“cell”的概念、定义、翻译、参考文献-科学参考

cell

Physics

(in physical chemistry)

1. A system in which two electrodes are in contact with an electrolyte. The electrodes are metal or carbon plates or rods or, in some cases, liquid metals (e.g. mercury). In an electrolytic cell a current from an outside source is passed through the electrolyte to produce chemical change (see electrolysis). In a voltaic cell, spontaneous reactions between the electrodes and electrolyte(s) produce a potential difference between the two electrodes.

Voltaic cells can be regarded as made up of two half cells, each composed of an electrode in contact with an electrolyte. For instance, a zinc rod dipped in zinc sulphate solution is a Zn|Zn²⁺ half cell. In such a system zinc atoms dissolve as zinc ions, leaving a negative charge on the electrode

$Zn (s) \to {Zn}^{2 +} (aq) + 2 e$

The solution of zinc continues until the charge build-up is sufficient to prevent further ionization. There is then a potential difference between the zinc rod and its solution. This cannot be measured directly, since measurement would involve making contact with the electrolyte, thereby introducing another half cell (see electrode potential). A rod of copper in copper sulphate solution comprises another half cell. In this case the spontaneous reaction is one in which copper ions in solution take electrons from the electrode and are deposited on the electrode as copper atoms. In this case, the copper acquires a positive charge.

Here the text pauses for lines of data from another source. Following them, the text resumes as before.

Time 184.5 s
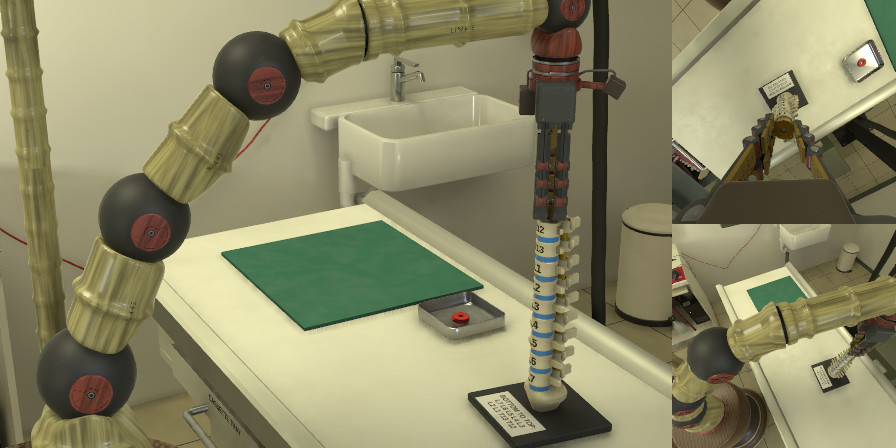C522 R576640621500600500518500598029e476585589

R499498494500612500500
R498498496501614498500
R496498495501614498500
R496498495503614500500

The two half cells can be connected by using a porous pot for the liquid junction (as in the Daniell cell) or by using a salt bridge. The resulting cell can then supply current if the electrodes are connected through an external circuit. The cell is written

$\begin{array}{l} Zn (s) | {Zn}^{2 +} (aq) | {Cu}^{2 +} (aq) | Cu \\ E = 1.10 V \end{array}$

Here, E is the e.m.f. of the cell equal to the potential of the right-hand electrode minus that of the left-hand electrode for zero current. Note that ‘right’ and ‘left’ refer to the cell as written. Thus, the cell could be written

$\begin{array}{l} Cu (s) | {Cu}^{2 +} (aq) | {Zn}^{2 +} (aq) | Zn (s) \\ E = - 1.10 V \end{array}$

The overall reaction for the cell is

$Zn (s) + {Cu}^{2 +} (aq) \to Cu (s) + {Zn}^{2 +} (aq)$

This is the direction in which the cell reaction occurs for a positive e.m.f.

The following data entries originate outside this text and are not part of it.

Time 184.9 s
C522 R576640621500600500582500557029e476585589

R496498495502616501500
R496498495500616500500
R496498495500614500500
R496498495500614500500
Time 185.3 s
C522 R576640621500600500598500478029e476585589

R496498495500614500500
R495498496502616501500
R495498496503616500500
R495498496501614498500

The cell above is a simple example of a chemical cell; i.e. one in which the e.m.f. is produced by a chemical difference. Concentration cells are cells in which the e.m.f. is caused by a difference of concentration. This may be a difference in concentration of the electrolyte in the two half cells. Alternatively, it may be an electrode concentration difference (e.g. different concentrations of metal in an amalgam, or different pressures of gas in two gas electrodes). Cells are also classified into cells without transport (having a single electrolyte) and with transport (having a liquid junction across which ions are transferred). Various types of voltaic cell exist, used as sources of current, standards of potential, and experimental set-ups for studying electrochemical reactions. See also dry cell; primary cell; secondary cell.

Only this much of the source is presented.